Introduction

Behavior-Driven Development (BDD)

Behavior-Driven Development (BDD) is a software development approach that focuses on defining the behavior of an application through simple, natural language descriptions.

It bridges the gap between developers, testers, and non-technical stakeholders.

Test scenarios are written in plain English following a specification in the Gherkin language, where each step corresponds to a function that is executed during test execution.

Gherkin Introduction

All you need to know at the moment is that the most important keyword of gherkin are:

  • Given (setup or context)

  • When (action or event)

  • Then (expected outcome)

The full reference of the language is hosted at: https://cucumber.io/docs/gherkin/reference/

cucumber.io

and is you’re new to gherkin, we will reintroduce it in the next chapter.

Bind code function to gherkin keyword

Using Turşu, those keywords are bound to python decorators that will match the phrase.

While running the following command

uv run tursu init

An example will be written:

# tests/functionals/login.feature
Feature: User signs in with the right password

  Scenario: Successful sign-in with valid credentials

    Given a user Bob with password dumbsecret
    When Bob signs in with password dumbsecret
    Then the user Bob is connected

We can match it in a python method:

# tests/functionals/steps.py
from tursu import given, then, when

from .conftest import DummyApp


@given("a user {username} with password {password}")
def give_user(app: DummyApp, username: str, password: str):
    app.users[username] = password


@when("{username} signs in with password {password}")
def login(app: DummyApp, username: str, password: str):
    app.login(username, password)


@then("the user {username} is connected")
def assert_connected(app: DummyApp, username: str):
    assert app.connected_user == username

Every Feature keyword will be transformed to a python module.

Every Scenario keyword keyword will be transformed to a python function.

The steps keywords, Given, When and Then will match the decoverator above from those function.

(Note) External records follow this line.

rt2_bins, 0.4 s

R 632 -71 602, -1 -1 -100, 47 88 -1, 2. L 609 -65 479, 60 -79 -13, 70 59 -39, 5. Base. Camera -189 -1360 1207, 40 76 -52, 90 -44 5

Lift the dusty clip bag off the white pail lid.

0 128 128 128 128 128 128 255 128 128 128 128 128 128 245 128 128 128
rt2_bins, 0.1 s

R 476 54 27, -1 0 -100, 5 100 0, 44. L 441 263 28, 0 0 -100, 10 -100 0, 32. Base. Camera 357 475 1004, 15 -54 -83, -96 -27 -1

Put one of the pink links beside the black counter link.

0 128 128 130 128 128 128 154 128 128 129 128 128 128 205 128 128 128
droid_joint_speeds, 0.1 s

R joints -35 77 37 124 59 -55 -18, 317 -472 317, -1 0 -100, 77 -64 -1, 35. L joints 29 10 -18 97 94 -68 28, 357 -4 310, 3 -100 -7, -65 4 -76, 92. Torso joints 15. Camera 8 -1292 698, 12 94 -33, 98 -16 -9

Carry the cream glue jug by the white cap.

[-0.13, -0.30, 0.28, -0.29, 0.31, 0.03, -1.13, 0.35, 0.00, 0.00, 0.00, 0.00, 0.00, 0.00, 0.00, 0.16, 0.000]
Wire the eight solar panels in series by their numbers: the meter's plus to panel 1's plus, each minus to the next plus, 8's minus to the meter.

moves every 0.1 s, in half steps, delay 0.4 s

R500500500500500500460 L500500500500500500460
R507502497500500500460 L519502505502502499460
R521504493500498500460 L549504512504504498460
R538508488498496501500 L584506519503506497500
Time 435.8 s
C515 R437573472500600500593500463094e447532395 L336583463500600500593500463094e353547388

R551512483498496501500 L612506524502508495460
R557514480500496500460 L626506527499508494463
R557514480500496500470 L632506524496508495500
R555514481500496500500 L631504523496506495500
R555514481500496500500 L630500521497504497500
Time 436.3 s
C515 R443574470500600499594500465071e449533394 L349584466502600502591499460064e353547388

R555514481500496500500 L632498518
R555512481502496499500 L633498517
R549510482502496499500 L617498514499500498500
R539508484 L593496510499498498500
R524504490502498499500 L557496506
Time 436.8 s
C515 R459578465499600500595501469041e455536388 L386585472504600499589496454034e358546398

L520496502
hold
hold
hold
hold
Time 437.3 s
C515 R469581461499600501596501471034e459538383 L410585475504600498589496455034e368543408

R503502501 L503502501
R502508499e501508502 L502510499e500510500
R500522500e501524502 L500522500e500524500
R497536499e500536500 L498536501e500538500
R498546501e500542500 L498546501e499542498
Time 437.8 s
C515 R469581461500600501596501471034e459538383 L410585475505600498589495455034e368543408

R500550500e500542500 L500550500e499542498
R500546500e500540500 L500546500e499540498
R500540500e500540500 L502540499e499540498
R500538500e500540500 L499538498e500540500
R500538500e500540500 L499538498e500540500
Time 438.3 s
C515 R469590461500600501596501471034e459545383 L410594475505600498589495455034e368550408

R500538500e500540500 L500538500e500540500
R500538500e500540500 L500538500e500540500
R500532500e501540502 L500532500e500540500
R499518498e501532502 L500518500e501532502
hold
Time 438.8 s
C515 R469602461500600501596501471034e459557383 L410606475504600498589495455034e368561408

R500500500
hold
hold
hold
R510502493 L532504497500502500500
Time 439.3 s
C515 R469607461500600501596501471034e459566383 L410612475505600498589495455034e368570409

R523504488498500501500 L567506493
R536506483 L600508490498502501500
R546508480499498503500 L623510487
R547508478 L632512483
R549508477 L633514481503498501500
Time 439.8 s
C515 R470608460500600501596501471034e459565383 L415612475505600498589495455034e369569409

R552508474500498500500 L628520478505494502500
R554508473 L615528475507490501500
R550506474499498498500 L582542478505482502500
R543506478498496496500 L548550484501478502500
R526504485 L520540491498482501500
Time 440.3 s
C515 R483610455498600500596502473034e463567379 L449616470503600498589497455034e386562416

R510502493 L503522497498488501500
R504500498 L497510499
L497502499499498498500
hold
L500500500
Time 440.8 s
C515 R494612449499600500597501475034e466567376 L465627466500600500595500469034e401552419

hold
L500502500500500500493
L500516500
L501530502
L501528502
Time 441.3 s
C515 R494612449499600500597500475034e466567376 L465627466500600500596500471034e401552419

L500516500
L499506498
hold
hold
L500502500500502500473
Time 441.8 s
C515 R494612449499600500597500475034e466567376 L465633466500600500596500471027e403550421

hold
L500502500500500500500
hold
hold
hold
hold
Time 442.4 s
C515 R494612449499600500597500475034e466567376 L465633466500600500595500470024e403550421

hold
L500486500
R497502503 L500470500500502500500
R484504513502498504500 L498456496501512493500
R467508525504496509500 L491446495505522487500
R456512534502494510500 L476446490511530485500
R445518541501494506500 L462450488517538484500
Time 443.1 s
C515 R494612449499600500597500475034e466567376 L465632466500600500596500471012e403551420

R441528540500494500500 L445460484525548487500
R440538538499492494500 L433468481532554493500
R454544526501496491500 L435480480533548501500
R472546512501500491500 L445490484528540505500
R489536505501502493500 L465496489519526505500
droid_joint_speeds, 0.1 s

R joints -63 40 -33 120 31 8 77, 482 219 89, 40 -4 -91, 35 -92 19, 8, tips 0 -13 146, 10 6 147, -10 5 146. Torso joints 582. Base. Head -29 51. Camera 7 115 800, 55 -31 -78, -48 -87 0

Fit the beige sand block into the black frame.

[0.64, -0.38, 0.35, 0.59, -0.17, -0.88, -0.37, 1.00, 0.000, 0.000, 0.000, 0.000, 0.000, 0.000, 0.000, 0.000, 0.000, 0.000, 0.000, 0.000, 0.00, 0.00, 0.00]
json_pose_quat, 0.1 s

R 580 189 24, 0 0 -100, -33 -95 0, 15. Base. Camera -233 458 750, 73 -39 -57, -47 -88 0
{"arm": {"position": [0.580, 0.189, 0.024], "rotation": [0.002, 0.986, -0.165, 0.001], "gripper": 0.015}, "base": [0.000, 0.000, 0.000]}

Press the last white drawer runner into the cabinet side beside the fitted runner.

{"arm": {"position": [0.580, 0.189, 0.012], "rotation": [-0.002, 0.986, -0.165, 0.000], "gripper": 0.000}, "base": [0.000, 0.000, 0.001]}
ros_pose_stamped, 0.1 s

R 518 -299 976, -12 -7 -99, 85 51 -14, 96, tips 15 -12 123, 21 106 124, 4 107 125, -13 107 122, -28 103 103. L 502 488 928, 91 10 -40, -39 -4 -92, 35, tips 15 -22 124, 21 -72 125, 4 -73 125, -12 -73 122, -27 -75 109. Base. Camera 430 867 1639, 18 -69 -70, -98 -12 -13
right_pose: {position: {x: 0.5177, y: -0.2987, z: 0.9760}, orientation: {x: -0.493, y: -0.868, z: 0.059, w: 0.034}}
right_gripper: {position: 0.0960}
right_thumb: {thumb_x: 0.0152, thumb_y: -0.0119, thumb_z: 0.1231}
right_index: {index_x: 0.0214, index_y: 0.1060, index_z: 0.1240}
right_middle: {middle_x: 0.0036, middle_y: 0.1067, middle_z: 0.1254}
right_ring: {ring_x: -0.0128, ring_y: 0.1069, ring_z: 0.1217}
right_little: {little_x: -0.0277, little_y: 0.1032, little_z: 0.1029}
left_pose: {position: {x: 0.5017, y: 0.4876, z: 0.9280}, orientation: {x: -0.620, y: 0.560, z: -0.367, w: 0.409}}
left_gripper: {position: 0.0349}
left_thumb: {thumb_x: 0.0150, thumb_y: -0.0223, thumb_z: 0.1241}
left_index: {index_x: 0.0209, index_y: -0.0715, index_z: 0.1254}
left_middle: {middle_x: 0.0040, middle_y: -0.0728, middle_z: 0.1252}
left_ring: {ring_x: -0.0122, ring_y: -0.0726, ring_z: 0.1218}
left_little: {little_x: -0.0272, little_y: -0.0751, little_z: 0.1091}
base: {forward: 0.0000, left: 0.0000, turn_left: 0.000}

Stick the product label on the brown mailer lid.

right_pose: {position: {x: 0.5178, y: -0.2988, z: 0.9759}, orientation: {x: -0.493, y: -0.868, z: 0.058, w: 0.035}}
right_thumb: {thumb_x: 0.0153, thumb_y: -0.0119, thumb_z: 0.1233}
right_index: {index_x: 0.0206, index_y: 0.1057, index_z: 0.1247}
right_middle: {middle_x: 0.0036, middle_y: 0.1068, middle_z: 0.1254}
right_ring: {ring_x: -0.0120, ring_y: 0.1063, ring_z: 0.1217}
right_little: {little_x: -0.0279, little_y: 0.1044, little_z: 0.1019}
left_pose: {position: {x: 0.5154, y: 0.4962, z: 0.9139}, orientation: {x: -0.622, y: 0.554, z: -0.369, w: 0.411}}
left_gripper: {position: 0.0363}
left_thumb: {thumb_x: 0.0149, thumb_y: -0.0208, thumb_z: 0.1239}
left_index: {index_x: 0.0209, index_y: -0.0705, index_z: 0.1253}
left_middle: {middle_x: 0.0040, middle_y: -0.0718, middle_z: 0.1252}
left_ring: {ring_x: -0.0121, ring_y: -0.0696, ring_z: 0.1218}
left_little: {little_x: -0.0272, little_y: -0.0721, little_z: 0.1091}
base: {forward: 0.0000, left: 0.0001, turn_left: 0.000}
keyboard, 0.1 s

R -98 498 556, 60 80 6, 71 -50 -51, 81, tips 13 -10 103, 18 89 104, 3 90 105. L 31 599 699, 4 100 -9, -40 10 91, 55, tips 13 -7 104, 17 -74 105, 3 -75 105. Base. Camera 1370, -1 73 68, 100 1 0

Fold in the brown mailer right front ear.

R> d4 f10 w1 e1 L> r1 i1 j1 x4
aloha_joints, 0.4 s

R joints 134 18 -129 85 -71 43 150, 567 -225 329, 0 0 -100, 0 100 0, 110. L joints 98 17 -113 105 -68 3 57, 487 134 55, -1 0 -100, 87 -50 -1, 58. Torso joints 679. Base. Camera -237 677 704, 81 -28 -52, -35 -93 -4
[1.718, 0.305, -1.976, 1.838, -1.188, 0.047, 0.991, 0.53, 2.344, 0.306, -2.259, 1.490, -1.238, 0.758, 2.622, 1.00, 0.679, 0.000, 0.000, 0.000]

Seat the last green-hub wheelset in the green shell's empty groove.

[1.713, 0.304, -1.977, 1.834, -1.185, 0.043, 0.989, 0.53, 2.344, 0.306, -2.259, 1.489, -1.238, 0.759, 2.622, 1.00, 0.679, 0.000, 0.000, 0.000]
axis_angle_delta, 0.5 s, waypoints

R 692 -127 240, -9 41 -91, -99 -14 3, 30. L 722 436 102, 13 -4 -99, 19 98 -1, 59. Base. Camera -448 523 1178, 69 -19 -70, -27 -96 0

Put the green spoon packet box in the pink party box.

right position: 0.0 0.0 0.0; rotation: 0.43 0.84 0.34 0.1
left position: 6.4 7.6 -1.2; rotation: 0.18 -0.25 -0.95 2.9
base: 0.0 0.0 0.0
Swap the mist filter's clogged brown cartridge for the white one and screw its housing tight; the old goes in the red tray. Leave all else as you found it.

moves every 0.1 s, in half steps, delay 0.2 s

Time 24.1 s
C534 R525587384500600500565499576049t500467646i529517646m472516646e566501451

Everything whill be generated automatically using Python AST.

The generated file will look like this:

def test_3_I_properly_logged_in(
    request: pytest.FixtureRequest,
    capsys: pytest.CaptureFixture[str],
    tursu: Tursu,
    app: Any,
):
    """Successful sign-in with valid credentials"""
    with TursuRunner(
        request,
        capsys,
        tursu,
        [
            "📄 Document: login.feature",
            "🥒 Feature: User signs in with the right password",
            "🎬 Scenario: Successful sign-in with valid credentials",
        ],
    ) as tursu_runner:
        tursu_runner.run_step("Given", "a user Bob with password dumbsecret", app=app)
        tursu_runner.run_step("When", "Bob signs in with password dumbsecret", app=app)
        tursu_runner.run_step("Then", "the user Bob is connected", app=app)

Note

Functions are written before run, then deleted from the disk.

While running pdb in a test run, using --trace in the pytest command, you can see those functions on the disk.

async statement are not supported.

Pytest Fixtures

@given, @when and @then decorators can received many parameters, which are a mix of:

  • the matched element from the decorator text.

  • any pytest fixtures available.

But those parameters named are reserved

  • doc_string which is reserved for the associated Gherkin feature, seen later.

  • data_table which is reserved for the associated Gherkin feature, seen later.

  • tursu an instance of Tursu used as a step registry.

  • request, the pytest request fixture object.

  • capsys, the pytest fixture capture fixture.

You should probably not used other native pytest fixture as keyword for extensibility.

In our example, we have an app that represent a configured app from a fixture.

You may also use the page fixture while using pytest-playwright.

Running the tests

uv run pytest tests/functionals

You can use -v to have the scenario displayed while testing.

You can use -vv to have more info in the scenario displayed while testing.

You can use --lf to run the last failed tests or any feature you are used too!

You can use --trace to start a debugger in the tested scenario.

You can use any pytest options you are used to use while doing unit testing.